One of the writers who most consistently amazes us, James Kelman, is arriving in New York next week and will be reading with Little Star at our beloved St. Mark’s Bookshop on Wednesday, May 1. Please join us! Take the opportunity not only to hear Kelman’s extraordinary prose in its native Glaswegian, but to buy a book or two and support a beloved NYC institution.

Please tell facebook you’re coming! (We sheepishly admit that he is making a couple of other appearances in New York in the coming weeks. You should come to ours! But if you can’t make it on Wednesday, have a look at the PEN World Voices Festival schedule.)

 

Kelman’s new book, Mo Said She Was Quirky, published by the always original Other Press, takes us into a day in the mind of a Glaswegian woman night-shift croupier. As she ponders the possible reappearance of her vagrant brother, the demands of caring for her small child, and the daily consequences of being in an interracial relationship in contemporary London, Kelman passes her thoughts through the darkening glass of her inverted day and her always-looming exhaustion. Her creation is at once a work of acute social criticism, sympathatic imagination, and writerly craft: a contemporary Molly Bloom who has to do the ironing and face down the PTA, and sees the men around her with a jaded eye.

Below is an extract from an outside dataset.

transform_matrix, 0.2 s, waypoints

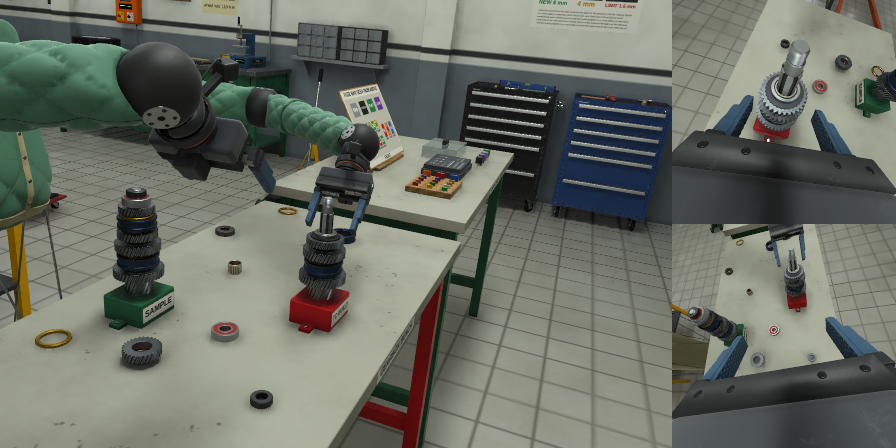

James Kelman is the author of more than twenty books of fiction and essays. His fiction has been admired and derided for its faithful rendering of the robust colloquial Scottish of his working class upbringing. His novel A Disaffection was shortlisted for the Booker Prize and won the James Tait Black Memorial Prize for Fiction in 1989. Kelman’s receipt the 1994 Booker Prize with How Late It Was, How Late aroused controversy over the candor of its language. In 1998 Kelman was awarded the Scotland on Sunday/Glenfiddich Spirit of Scotland Award. In 2008 he won Scotland’s most prestigious literary award the Saltire Society’s Book of the Year award for Kieron Smith, Boy (2008). He has been active in defending Scottish autonomy and championing the rights of the dispossessed in Scotland and around the world.

His story “this has no title,” appeared in Little Star #3 (2012) and is being reprised this week in our mobile mini-magazine, Little Star Weekly #10. A section from Mo Said She Was Quirky appeared in the very first issue of Little Star Weekly.